You would never know it by listening to its recording, but yesterday's live webinar was going along just fine, and then poof! It was gone.
In nearly 700 live webinars, this happened one other time. Back on March 13, 2013, we were enjoying learning from Judy Wight about Irish research when all of a sudden – poof! The webinar turned off, or crashed, or whatever you want to call it. We learned afterwards that about a minute before it disappeared, the new Pope was announced. Its announcement must have spiked internet traffic everywhere and killed the GoToWebinar servers. A couple of frantic minutes later, it was resolved, we continued the rest of the live webinar, and listening to the recording you would never know anything had happened.
Yesterday, the two presenters for the webinar connected about 30 minutes early, and we proceeded with our usual tests to ensure everything was working as expected. I've done enough of these now that I am rarely, or should I say, never nervous anymore about the tech behind a webinar. I still have to be alert, but if something happens, I usually know how to resolve it very quickly. Well, for some reason, and maybe I shouldn't have, I shared with the presenters about the experience with the "Pope webinar of 2013," and teasing them, I told them not to do anything that would cause the same result. We laughed a little, and made our final preparations.
About twenty minutes in, just when their DNA story began to cause its first few emotional tears (we were warned to have tissue nearby and they were right!), for the second time in webinar history – the webinar went poof! The dreaded "the webinar has ended" message appeared on my screen. My first thought was, "oh no – there's no restarting a live webinar after receiving that message." As fast as I could, I logged back in to my GoToWebinar admin account, surprisingly noticed that this webinar was still in the list (hurray for that!), and I quickly clicked the Start button. Slowly but surely, the first panelist was back online, then the second, then the hundreds of live webinar viewers started to return. Oh good, this was going to work out. I thanked everyone for their patience and the webinar proceeded as expected, and turned out to be one of my personal all-time favorites. But what happened?
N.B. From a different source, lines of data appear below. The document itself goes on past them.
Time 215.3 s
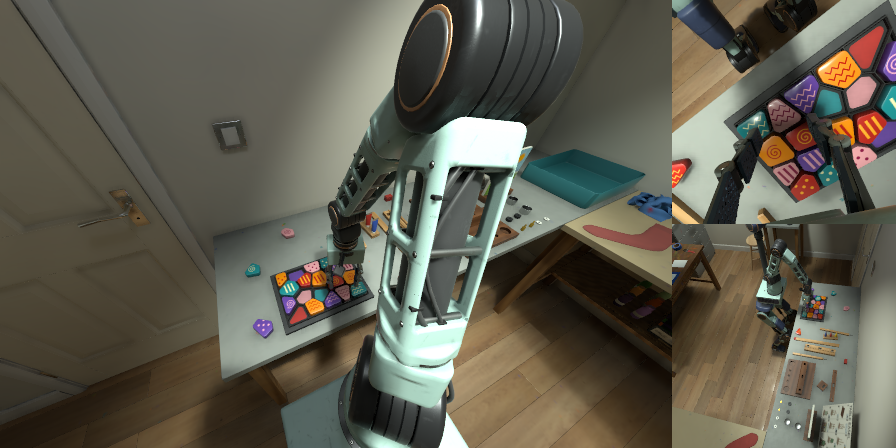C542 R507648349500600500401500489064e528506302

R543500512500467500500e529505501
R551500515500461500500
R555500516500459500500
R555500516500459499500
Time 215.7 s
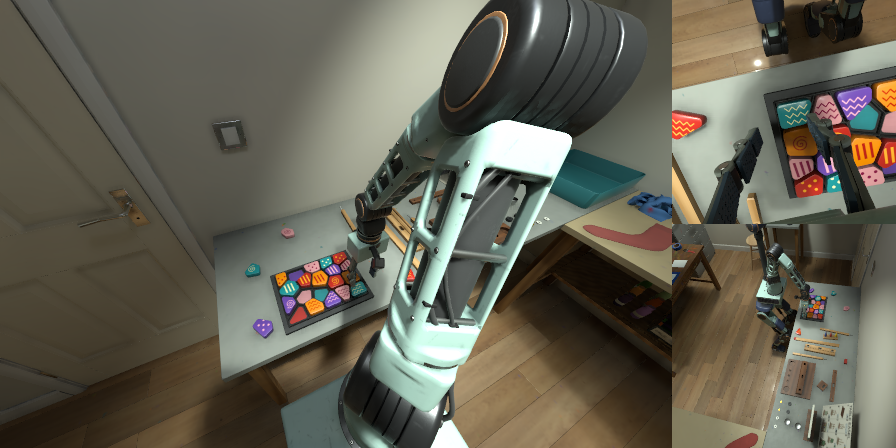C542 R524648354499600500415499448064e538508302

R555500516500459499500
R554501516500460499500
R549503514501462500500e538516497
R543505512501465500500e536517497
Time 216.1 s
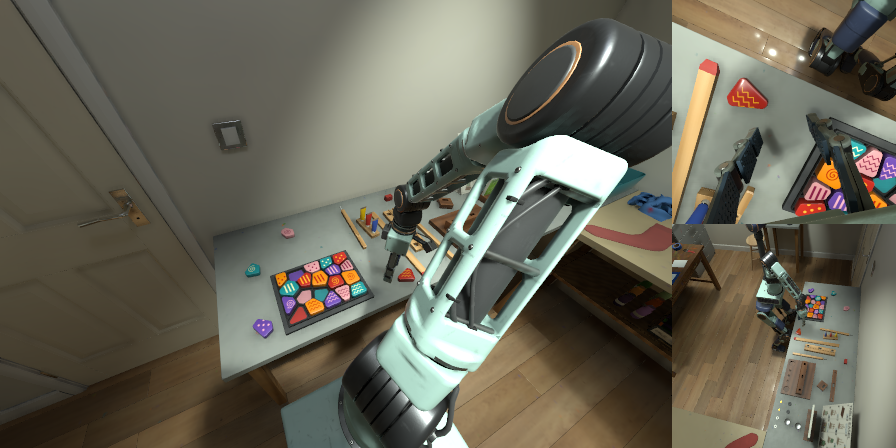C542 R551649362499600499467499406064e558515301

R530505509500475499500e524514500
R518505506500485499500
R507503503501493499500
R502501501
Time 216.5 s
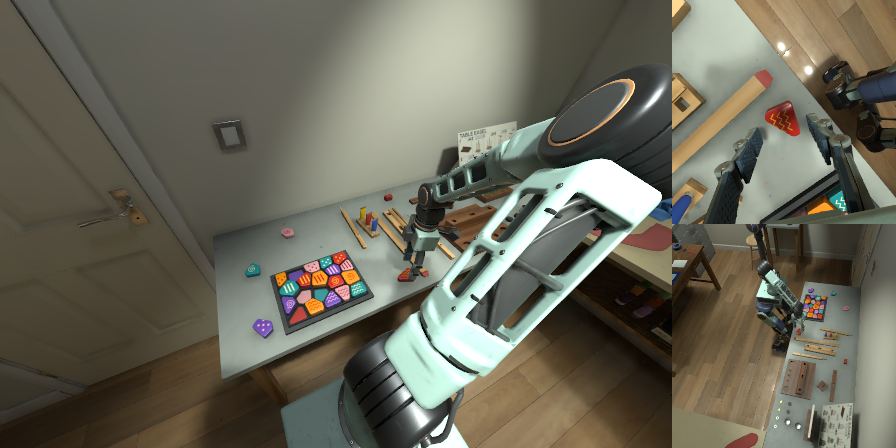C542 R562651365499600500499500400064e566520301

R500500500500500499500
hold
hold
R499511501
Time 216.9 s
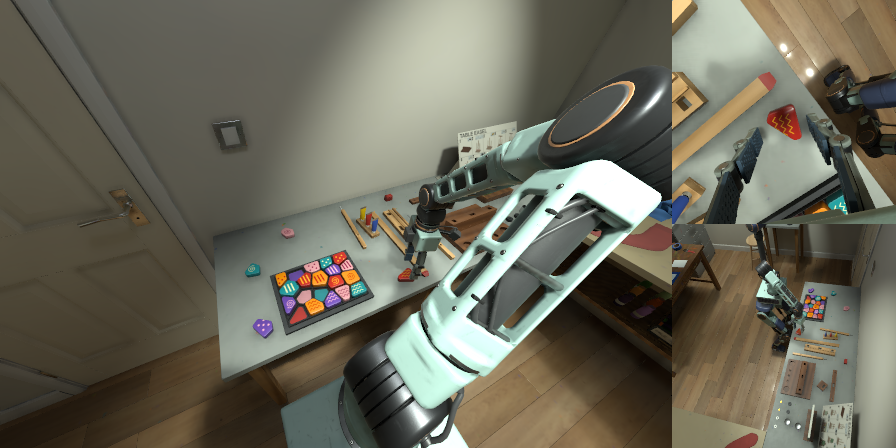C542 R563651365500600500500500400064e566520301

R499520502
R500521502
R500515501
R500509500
Here's where I won't expose the entire truth. It wasn't one of the presenters, but one of us (ah hem…) on the admin side of things (it wasn't Marian either…) clicked the small X in the upper right of their control panel. Clicking the X is what one does to leave a live webinar. But when you're in the admin area of a live webinar, and you click the X, it means something different. As in, it will close the webinar for everyone. Oops.
It all worked out, and the live webinar resumed. Lots more emotional tears were shed as we viewed the DNA-related family reunions. But now we have months of good material to use to tease our colleague. He'll (oops, I just "accidentally" revealed his gender) probably have a phobia now of clicking the X button in any software.
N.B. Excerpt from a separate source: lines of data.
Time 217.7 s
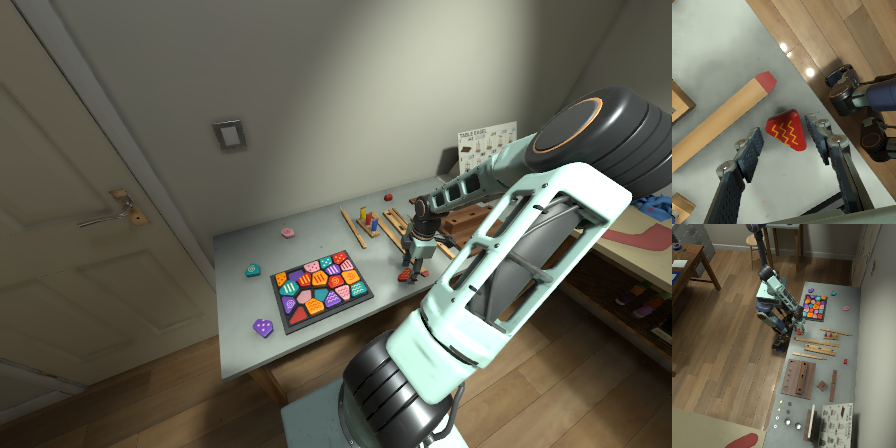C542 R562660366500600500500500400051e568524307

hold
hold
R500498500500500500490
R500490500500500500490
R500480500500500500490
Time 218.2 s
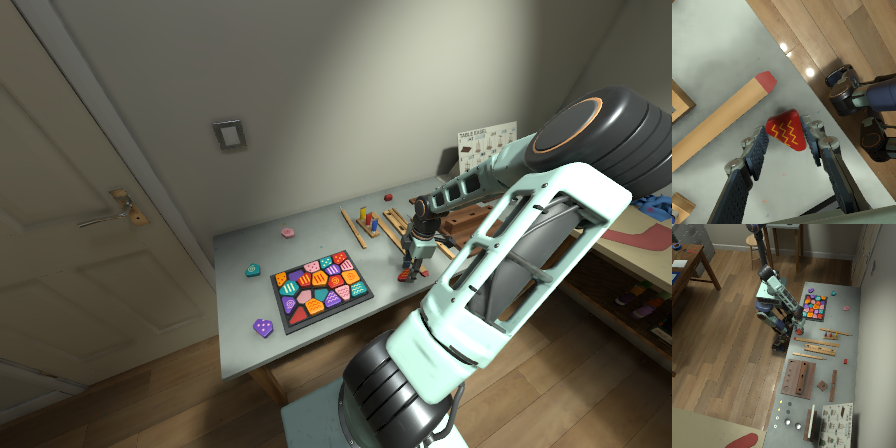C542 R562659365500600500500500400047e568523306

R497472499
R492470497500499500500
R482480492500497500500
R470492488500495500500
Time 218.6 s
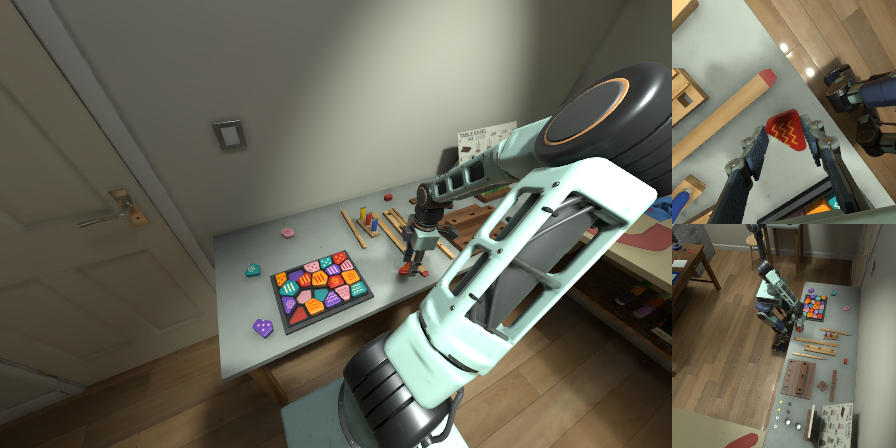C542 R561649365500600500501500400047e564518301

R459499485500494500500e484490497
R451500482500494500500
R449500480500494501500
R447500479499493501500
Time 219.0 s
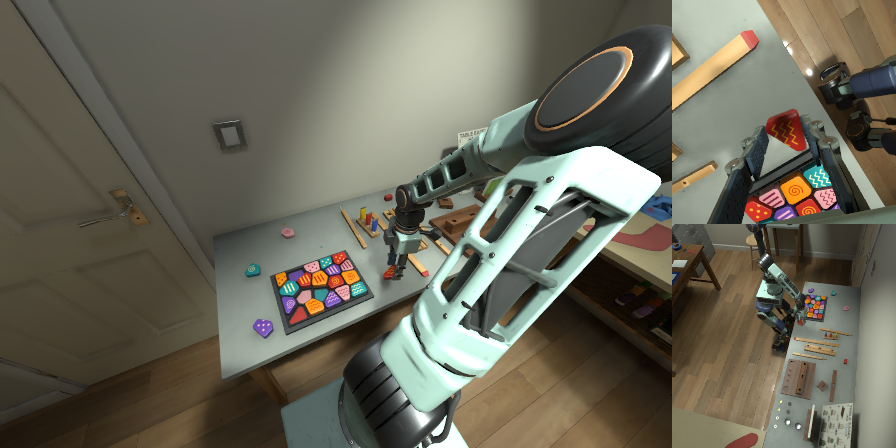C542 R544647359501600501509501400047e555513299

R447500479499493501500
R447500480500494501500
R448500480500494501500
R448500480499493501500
If I hadn't written this article, this history would have been erased because the recording of the webinar turned out perfectly. Really – you'd never know anything went amiss.
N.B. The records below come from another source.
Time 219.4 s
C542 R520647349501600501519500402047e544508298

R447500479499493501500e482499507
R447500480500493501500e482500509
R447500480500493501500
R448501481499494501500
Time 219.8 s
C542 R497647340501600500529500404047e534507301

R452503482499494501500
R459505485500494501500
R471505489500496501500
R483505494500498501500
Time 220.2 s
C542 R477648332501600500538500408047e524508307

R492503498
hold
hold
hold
After a live webinar concludes, I begin the work of encoding, importing, editing, marking, producing, and publishing the recorded version of the webinar. Below is a portion of what my video editing software looks like. You are seeing the timeline of the recording of a recent webinar. Notice there are two tracks. Track one is where the actual video resides. If you look carefully, you'll notice that I added a couple of zoom elements and one transition element in this track. Track two displays the waves of the audio. It looks like my voice was a little louder at the very beginning and at the very end – but those are both things that I can easily even out before publishing. The timeline for a normal webinar looks just like this one, nice and clean.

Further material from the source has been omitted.